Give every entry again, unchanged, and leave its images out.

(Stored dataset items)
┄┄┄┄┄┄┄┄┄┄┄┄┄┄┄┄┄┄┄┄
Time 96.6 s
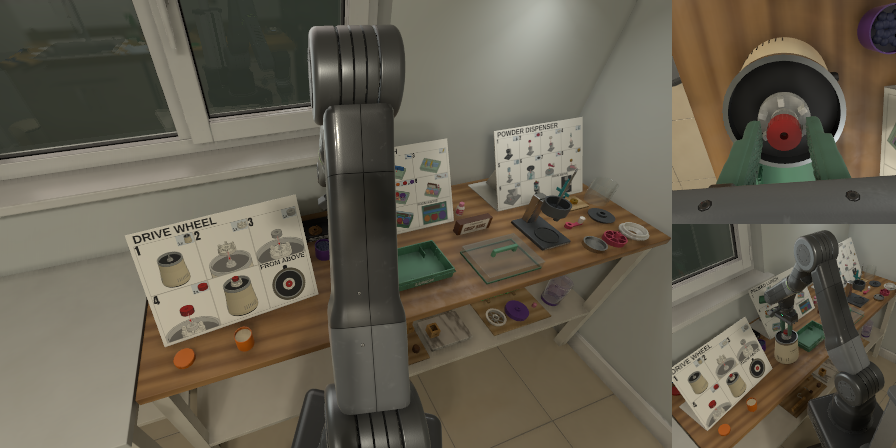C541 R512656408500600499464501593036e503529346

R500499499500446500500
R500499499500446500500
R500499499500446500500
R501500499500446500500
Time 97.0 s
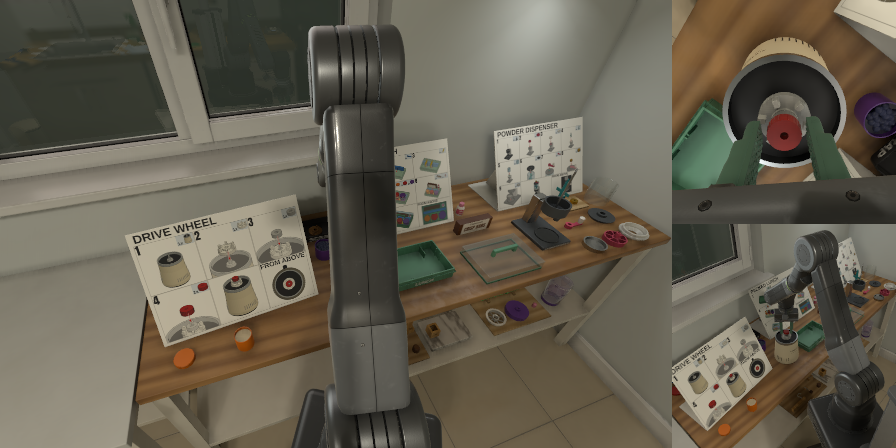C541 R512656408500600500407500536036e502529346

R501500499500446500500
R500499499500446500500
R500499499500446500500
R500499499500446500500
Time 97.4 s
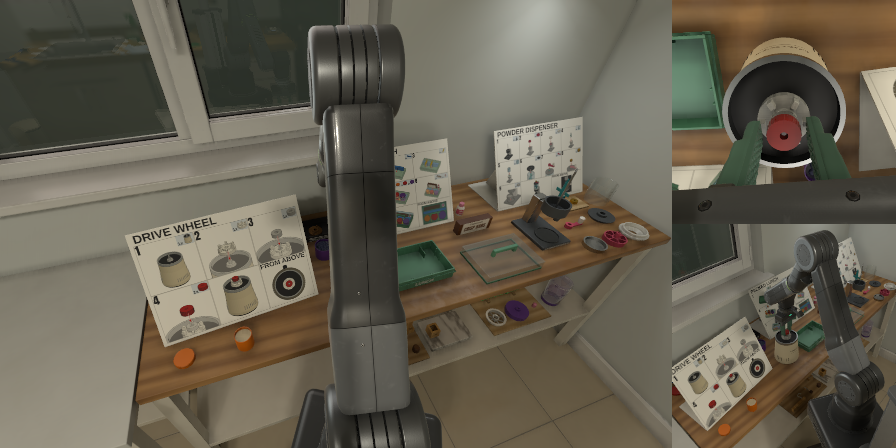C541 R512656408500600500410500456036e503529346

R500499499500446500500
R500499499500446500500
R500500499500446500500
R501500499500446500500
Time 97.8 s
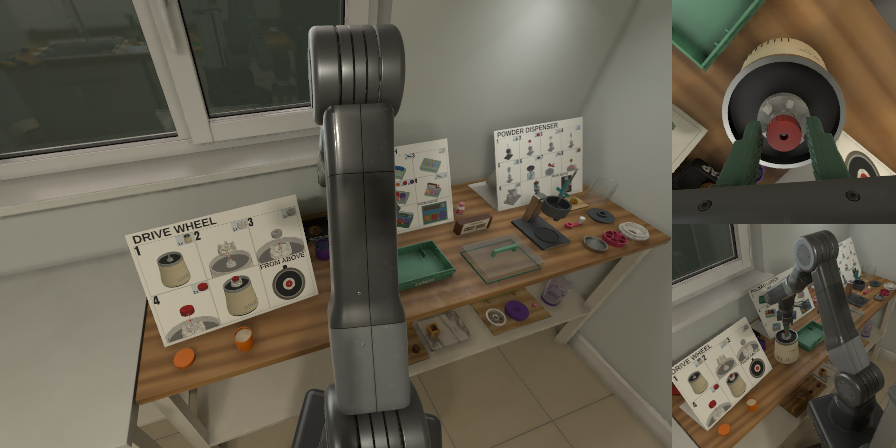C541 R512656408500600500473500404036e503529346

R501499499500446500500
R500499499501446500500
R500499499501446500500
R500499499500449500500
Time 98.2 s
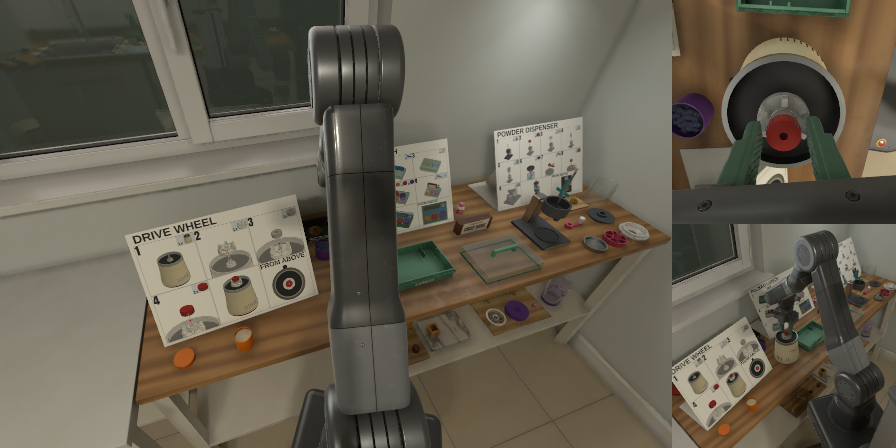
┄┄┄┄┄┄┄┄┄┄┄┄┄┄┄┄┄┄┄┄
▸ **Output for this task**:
Time 96.6 s
C541 R512656408500600499464501593036e503529346

R500499499500446500500
R500499499500446500500
R500499499500446500500
R501500499500446500500
Time 97.0 s
C541 R512656408500600500407500536036e502529346

R501500499500446500500
R500499499500446500500
R500499499500446500500
R500499499500446500500
Time 97.4 s
C541 R512656408500600500410500456036e503529346

R500499499500446500500
R500499499500446500500
R500500499500446500500
R501500499500446500500
Time 97.8 s
C541 R512656408500600500473500404036e503529346

R501499499500446500500
R500499499501446500500
R500499499501446500500
R500499499500449500500
Time 98.2 s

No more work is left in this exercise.